Minor league affiliations
- Class: Class B (1895–1896) Class C (1906–1914) Class D (1939–1940) Class C (1941–1942) Class B (1943–1953)
- League: Virginia League (1894–1896, 1906–1914, 1939–1942) Piedmont League (1943–1953)

Major league affiliations
- Team: Cleveland Indians (1940) Boston Red Sox (1943-1953)

Minor league titles
- League titles (5): 1909; 1912; 1941; 1947; 1950;
- Conference titles (1): 1946

Team data
- Name: Roanoke Magicians (1894–1896) Roanoke Tigers (1906–1914) Salem–Roanoke Friends (1939–1942) Roanoke Red Sox (1943–1950) Roanoke Ro–Sox (1951–1953)
- Ballpark: Roanoke Ballpark (1894–1896, 1906) Salem Municipal Stadium (1939–1942) Maher Field (1907–1914, 1939–1953)

= Roanoke Red Sox =

The Roanoke Red Sox was a primary name of the minor league baseball teams based in Roanoke, Virginia. Between 1894 and 1953, Roanoke teams played as members of the Virginia League (1894–1896, 1906–1914, 1939–1942) and Piedmont League (1943–1953), winning five league championships and one pennant. Roanoke teams were a minor league affiliate of the Cleveland Indians in 1940 and Boston Red Sox from 1943 to 1953. Baseball Hall of Fame members Jack Chesbro (1896) and Heinie Manush (1943) played for Roanoke.

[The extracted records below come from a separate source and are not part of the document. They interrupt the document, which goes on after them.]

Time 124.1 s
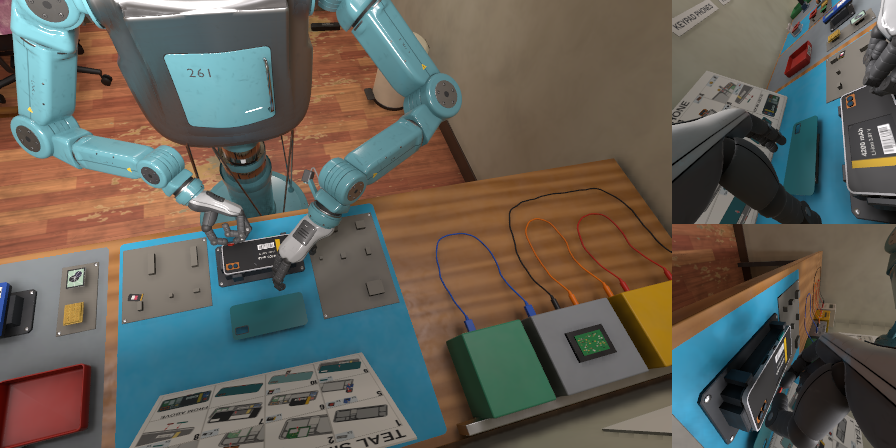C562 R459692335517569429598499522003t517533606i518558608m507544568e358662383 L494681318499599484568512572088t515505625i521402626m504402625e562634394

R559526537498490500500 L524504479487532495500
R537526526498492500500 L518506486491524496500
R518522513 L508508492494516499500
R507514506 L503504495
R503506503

The Roanoke Red Sox preceded today's Class A level Salem Red Sox of the Carolina League.

==History==
Baseball began in Roanoke with the Roanoke Magicians (1894–1896), who were members of the Virginia League and had three consecutive losing seasons. The Virginia League folded after the 1896 season. Baseball Hall of Fame inductee Jack Chesbro was a pitcher for Roanoke in 1896 in his second professional season.

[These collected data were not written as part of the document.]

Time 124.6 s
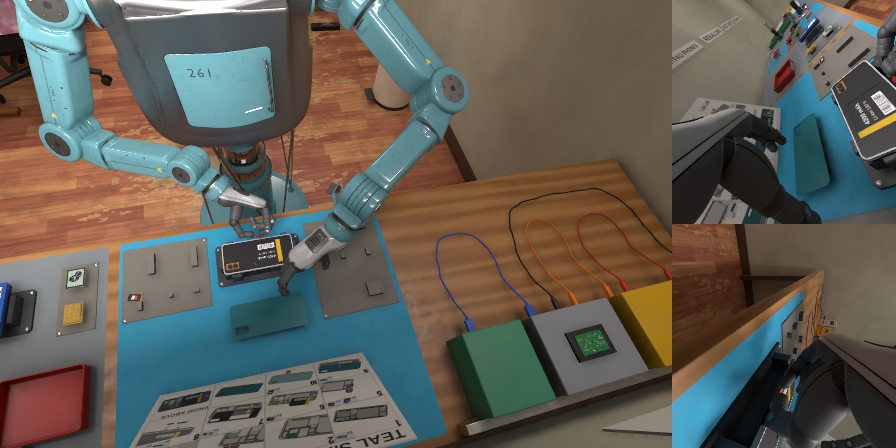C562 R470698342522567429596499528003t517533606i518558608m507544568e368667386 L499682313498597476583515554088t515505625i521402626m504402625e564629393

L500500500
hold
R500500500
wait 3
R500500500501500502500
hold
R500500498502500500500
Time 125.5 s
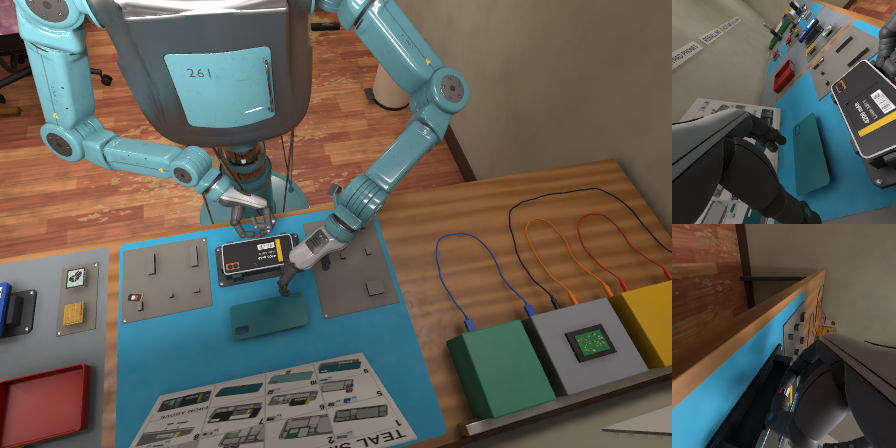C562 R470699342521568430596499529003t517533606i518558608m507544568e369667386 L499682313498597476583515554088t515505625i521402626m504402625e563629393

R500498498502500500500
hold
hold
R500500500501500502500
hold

The Roanoke Tigers (1906–1914) played in the reformed Virginia League. The Tigers captured Virginia League Championships in 1909 and 1912.

In 1939, the Salem–Roanoke Friends (1939–1942) began play as members of the Virginia League. The team was named for Roanoke and neighboring Salem, Virginia. The Friends were affiliates of the Cleveland Indians (1940) and captured the 1941 Virginia League Championship. The Virginia League folded after the 1942 season.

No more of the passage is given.